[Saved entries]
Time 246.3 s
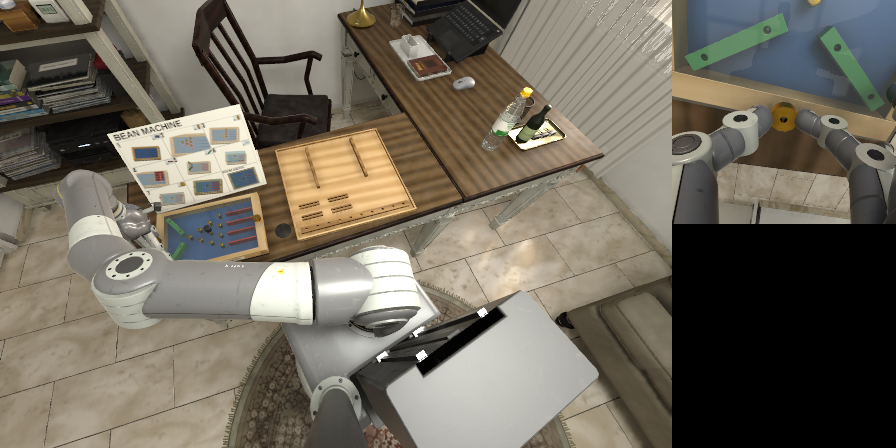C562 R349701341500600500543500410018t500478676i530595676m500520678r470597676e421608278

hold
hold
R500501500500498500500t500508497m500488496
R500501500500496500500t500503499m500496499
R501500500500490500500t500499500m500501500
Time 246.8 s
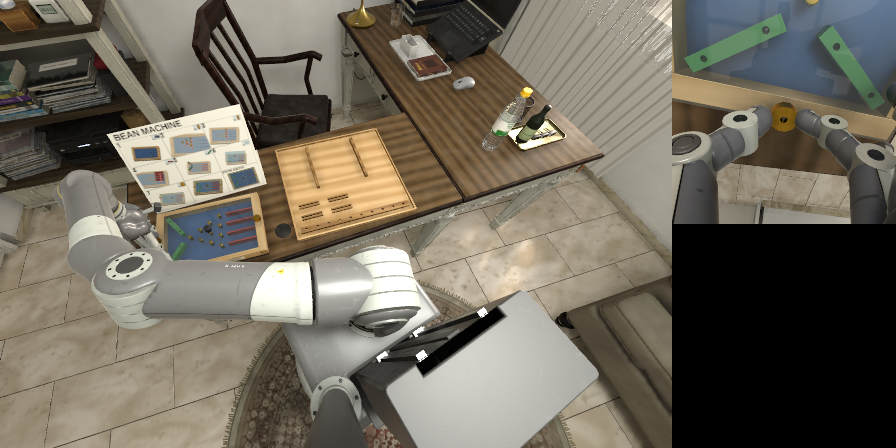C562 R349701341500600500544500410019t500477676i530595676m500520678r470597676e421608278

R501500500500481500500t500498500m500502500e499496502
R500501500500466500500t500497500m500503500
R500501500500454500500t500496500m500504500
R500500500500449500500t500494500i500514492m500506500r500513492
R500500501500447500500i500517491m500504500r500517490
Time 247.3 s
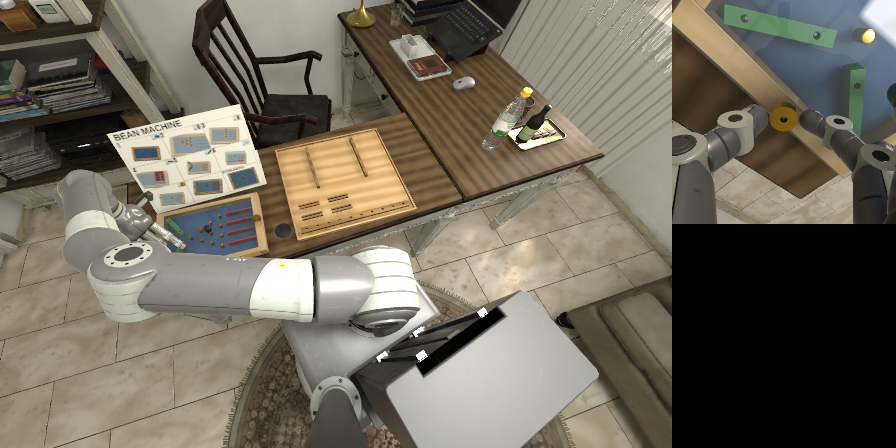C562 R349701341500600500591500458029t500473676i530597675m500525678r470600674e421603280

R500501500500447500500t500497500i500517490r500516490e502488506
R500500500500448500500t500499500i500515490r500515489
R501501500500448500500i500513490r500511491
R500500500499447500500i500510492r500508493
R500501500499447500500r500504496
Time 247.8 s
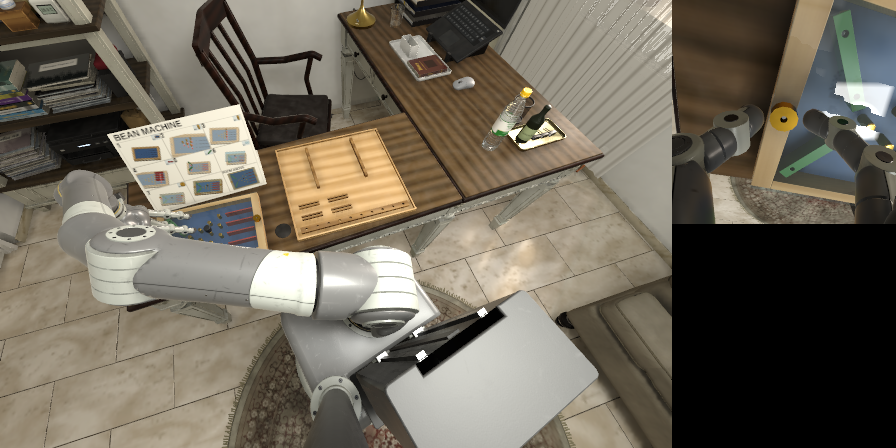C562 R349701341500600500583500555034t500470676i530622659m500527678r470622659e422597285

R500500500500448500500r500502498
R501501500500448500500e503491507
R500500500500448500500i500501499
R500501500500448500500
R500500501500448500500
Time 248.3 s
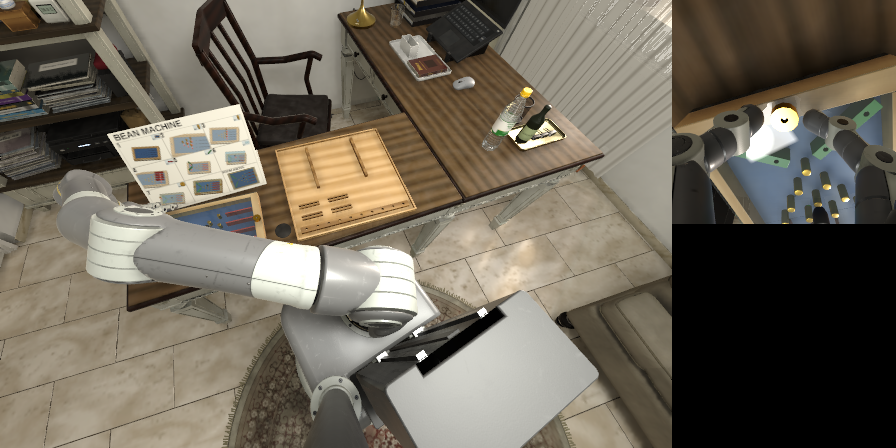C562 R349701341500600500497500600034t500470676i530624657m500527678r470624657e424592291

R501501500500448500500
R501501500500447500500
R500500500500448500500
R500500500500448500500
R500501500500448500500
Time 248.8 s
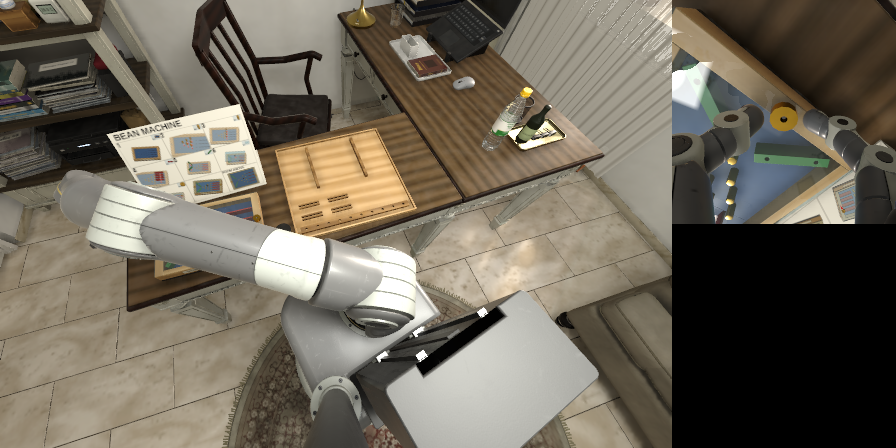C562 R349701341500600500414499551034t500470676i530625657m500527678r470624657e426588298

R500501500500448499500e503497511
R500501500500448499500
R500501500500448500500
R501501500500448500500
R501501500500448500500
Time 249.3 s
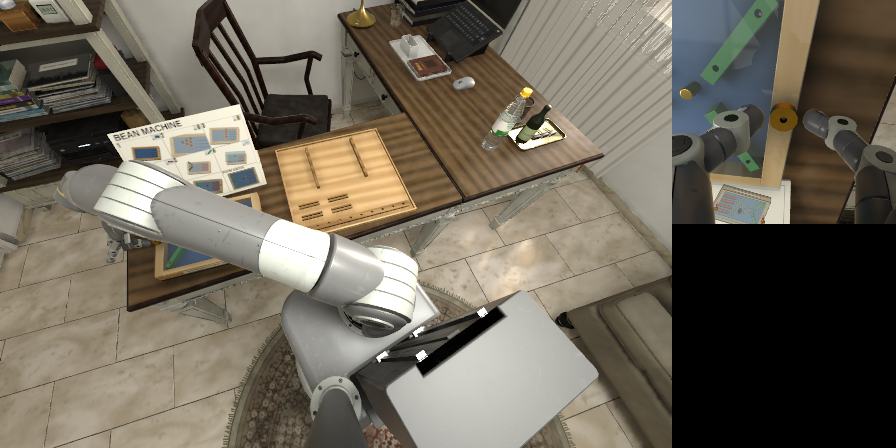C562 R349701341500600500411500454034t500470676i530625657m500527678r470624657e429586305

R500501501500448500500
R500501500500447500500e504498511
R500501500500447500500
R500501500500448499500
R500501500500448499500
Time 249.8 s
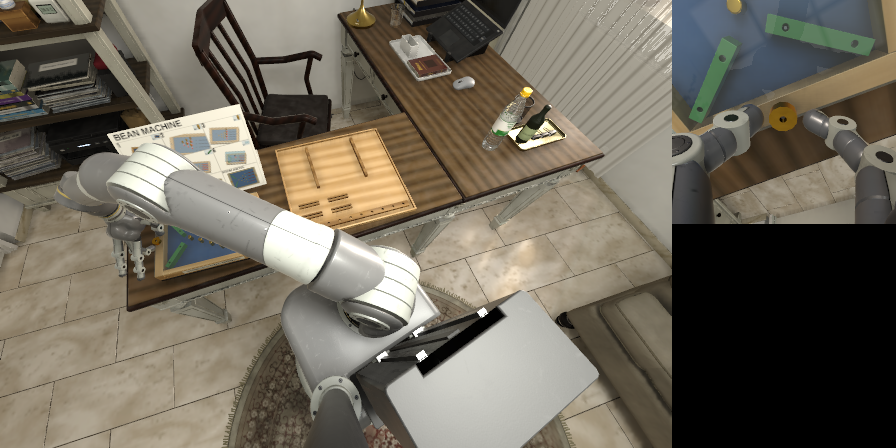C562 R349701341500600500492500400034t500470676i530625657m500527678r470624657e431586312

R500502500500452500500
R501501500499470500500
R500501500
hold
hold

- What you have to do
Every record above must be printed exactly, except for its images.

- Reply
Time 246.3 s
C562 R349701341500600500543500410018t500478676i530595676m500520678r470597676e421608278

hold
hold
R500501500500498500500t500508497m500488496
R500501500500496500500t500503499m500496499
R501500500500490500500t500499500m500501500
Time 246.8 s
C562 R349701341500600500544500410019t500477676i530595676m500520678r470597676e421608278

R501500500500481500500t500498500m500502500e499496502
R500501500500466500500t500497500m500503500
R500501500500454500500t500496500m500504500
R500500500500449500500t500494500i500514492m500506500r500513492
R500500501500447500500i500517491m500504500r500517490
Time 247.3 s
C562 R349701341500600500591500458029t500473676i530597675m500525678r470600674e421603280

R500501500500447500500t500497500i500517490r500516490e502488506
R500500500500448500500t500499500i500515490r500515489
R501501500500448500500i500513490r500511491
R500500500499447500500i500510492r500508493
R500501500499447500500r500504496
Time 247.8 s
C562 R349701341500600500583500555034t500470676i530622659m500527678r470622659e422597285

R500500500500448500500r500502498
R501501500500448500500e503491507
R500500500500448500500i500501499
R500501500500448500500
R500500501500448500500
Time 248.3 s
C562 R349701341500600500497500600034t500470676i530624657m500527678r470624657e424592291

R501501500500448500500
R501501500500447500500
R500500500500448500500
R500500500500448500500
R500501500500448500500
Time 248.8 s
C562 R349701341500600500414499551034t500470676i530625657m500527678r470624657e426588298

R500501500500448499500e503497511
R500501500500448499500
R500501500500448500500
R501501500500448500500
R501501500500448500500
Time 249.3 s
C562 R349701341500600500411500454034t500470676i530625657m500527678r470624657e429586305

R500501501500448500500
R500501500500447500500e504498511
R500501500500447500500
R500501500500448499500
R500501500500448499500
Time 249.8 s
C562 R349701341500600500492500400034t500470676i530625657m500527678r470624657e431586312

R500502500500452500500
R501501500499470500500
R500501500
hold
hold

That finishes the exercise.